La muerte de su compañera, hacía ya unos años, y el vuelo de sus hijos al extranjero en busca de una vida mejor con los estudios que él les pagó, le habían dejado solo consigo mismo. Y allí, detrás de la celosía de cemento que le impedía ver el bosque de edificios, se imaginaba lo que no distinguía. En otro tiempo, habría inventado historias de la gente que pasaba, de los edificios que se tambaleaban, o sobre la lluvia que limpiaba la calima. Pero, ahora, no tenía a quién contárselas.

Desde hace unos días, cuando empezaron las clases, un pequeñajo se sienta a su lado cuando la abuela le trae del colegio. Ella, sin preguntar, le deja allí y, al cabo de un rato, llega su hermana del instituto y se lo lleva para la casa.

Él ya no quiere hablar con nadie, y no le hace caso a las preguntas curiosas del chinijo. Pero no piensen que eso le impedía al niño seguirle interrogando.

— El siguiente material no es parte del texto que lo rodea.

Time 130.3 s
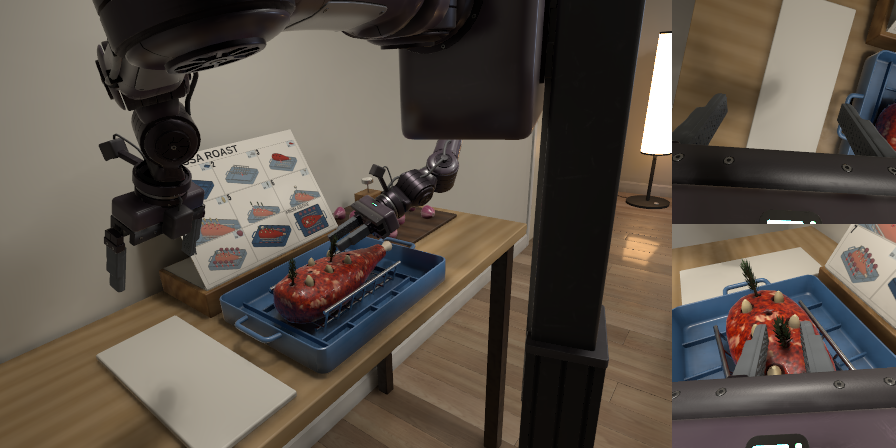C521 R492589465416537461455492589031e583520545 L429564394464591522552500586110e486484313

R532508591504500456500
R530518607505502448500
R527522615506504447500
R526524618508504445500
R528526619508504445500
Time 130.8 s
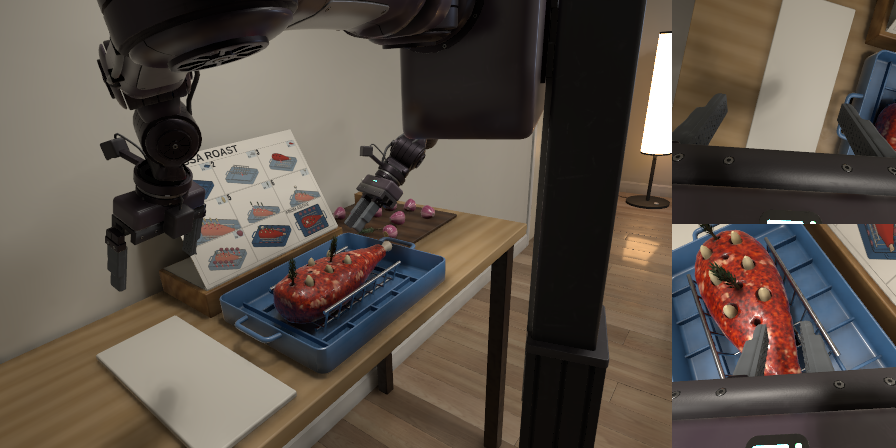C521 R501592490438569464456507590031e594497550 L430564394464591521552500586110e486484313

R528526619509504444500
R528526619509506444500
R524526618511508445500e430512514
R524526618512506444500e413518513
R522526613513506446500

Así que era un alivio para nuestro protagonista cuando su hermana llegaba y, muy amablemente, como buena adolescente, se lo llevaba cogiéndolo del brazo, sin saludar, y sin mirar nada que no fuera su móvil.

Pero, hoy, todo cambió. El niño consiguió llamar su atención apenas unos minutos antes de que llegase la móvil-dependiente. Entre pregunta y pregunta, le dijo:

—¿Sabes? De mayor yo quiero ser como tú.

Pasada la sorpresa inicial, y captada por fin su atención, le habló por primera vez.

—¿Por qué?

—Porque eres rico.

—No, yo no soy rico, pequeño.

—Sí, si lo eres. No trabajas, pasas aquí el tiempo que quieres, puedes hacer lo que te dé la gana, nadie te manda, y puedes marcharte cuando quieras. Sí, eres muy rico —le volvió a decir, antes de que el brazo arrastrase el resto de su cuerpo junto a su hermana.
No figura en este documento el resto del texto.